Wednesday, December 01, 2004

The Consolation of Philosophy Part I

I was recently introduced to Albert Ellis, and his psychological school of thought. Ellis lost his faith in psychotherapy when he observed that those who met with him only weekly or bi-weekly had the same results as those who met with him daily. He also realized that in his life he worked through his own issues by reading and practicing the philosophies of Epictetus, Marcus Aurelius, Spinoza, and Bertrand Russell.

I found a book by Bertrand Russell with a title that intrigued me, Unpopular Essays.

Russell is his own man when it comes to philosophy as shown by his panning of Plato's Republic. He wrote the fact that it is so widely admired is "perhaps the most astonishing example of literarary snobbery in all history." He called The Republic a totalitarian tract. It taught that the main purpose of education is to produce courage in battle. It advocated rigid censorship of literature (including Homer), drama, and music. The government should be in the hands of a small oligarchy, who are to practice trickery and lying. And it advocated a sort of social darwinism for the children of the lower classes.

In case this all sounds familar here is some consolation we can draw from true philosophy:
We must hope that a more rational outlook can be made to prevail, for only through a revival of Liberal tentativeness and tolerance can our world survive.
It is not worth while to inflict a comparatively certain present evil for the sake of a comparatively doubtful future good.
Systems of dogma without empirical foundation...have the advantage of producing a great degree of social coherence among their disciples, but they have the disadvantage of involving persecution of valuable sections of the population.
Dogmatism is an enemy of peace, and an insuperable barrier to democracy.
So long as men are not trained to withold judgment in the absence of evidence, they will be led astray by cocksure prophets, and it is likely that their leaders will be either ignorant fanatics or dishonest charlatans.
In thinking about political problems this kind of emotional bias is bound to be present, and only care and practice can enable you to think as objectively as you do in the algebraic problem.
If rational thinking like this is not adopted by all of humanity, these will be the results in the most positive terms:
it is thought by many sober men of science that radio-active clouds, drifting round the world, may disintegrate living tissue everywhere. Although the last survivor may proclaim himself universal Emperor, his reign will be be brief and his subjects will all be corpses. With his death the uneasy episode of life will end, and the peaceful rocks will revolve unchanged until the sun explodes.
There, don't you feel better now?

1 comment:

Owen said...

I find that for every consoling philosophy there exists at least another depressing one.
We, the human race, may wander on like this forever, not improving on our past attempts at truth, just making new ones. We might find an anwer, and then reason will take over and release us from truth.

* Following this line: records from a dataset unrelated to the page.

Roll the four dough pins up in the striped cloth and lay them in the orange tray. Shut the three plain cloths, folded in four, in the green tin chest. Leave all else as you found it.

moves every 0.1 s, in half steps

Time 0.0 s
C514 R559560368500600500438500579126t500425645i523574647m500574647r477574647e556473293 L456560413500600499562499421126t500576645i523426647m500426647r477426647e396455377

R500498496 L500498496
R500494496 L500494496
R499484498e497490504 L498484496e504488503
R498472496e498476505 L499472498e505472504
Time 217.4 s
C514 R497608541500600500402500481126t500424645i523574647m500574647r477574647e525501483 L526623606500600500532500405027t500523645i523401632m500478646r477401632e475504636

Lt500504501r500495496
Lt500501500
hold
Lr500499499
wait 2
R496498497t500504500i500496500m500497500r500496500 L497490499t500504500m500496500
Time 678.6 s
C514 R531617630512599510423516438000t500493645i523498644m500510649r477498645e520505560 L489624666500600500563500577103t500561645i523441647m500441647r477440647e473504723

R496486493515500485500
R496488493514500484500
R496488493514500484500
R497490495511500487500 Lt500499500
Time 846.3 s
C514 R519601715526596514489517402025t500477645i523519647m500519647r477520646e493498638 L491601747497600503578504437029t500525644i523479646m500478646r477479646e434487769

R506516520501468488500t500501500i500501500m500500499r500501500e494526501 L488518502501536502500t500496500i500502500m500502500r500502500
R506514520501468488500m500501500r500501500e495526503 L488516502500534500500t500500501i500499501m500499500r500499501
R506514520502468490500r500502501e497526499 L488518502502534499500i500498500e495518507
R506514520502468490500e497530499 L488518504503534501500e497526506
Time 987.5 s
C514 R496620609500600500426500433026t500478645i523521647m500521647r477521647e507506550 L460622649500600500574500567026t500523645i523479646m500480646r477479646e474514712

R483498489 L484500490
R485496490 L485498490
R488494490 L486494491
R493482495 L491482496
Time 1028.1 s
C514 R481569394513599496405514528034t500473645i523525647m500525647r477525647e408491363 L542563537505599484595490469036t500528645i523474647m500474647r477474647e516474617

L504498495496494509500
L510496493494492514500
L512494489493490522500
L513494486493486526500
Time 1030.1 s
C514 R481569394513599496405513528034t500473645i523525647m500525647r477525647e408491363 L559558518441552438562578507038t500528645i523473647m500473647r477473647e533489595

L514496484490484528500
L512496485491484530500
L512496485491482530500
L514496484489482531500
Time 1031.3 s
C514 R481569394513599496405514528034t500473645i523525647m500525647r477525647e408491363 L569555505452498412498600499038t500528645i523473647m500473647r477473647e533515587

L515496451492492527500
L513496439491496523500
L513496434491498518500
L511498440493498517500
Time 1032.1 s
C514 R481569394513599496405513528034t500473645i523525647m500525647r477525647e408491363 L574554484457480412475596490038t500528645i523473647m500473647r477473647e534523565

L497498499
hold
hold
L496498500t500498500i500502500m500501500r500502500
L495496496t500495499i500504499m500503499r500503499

"Systems of dogma without empirical foundation...have the advantage of producing a great degree of social coherence among their disciples, but they have the disadvantage of involving persecution of valuable sections of the population."I agree with this. It is, as has been demonstrated by such works as Plato's Republic and Rousseau's Social Contract, very easy to construct an unambiguous set of laws to govern everything in the world. That such a set of laws may be so simple, and yet the world so terribly complicated should be a clue that dogma will never succeed.

I hope you will continue to post, and I will continue to read.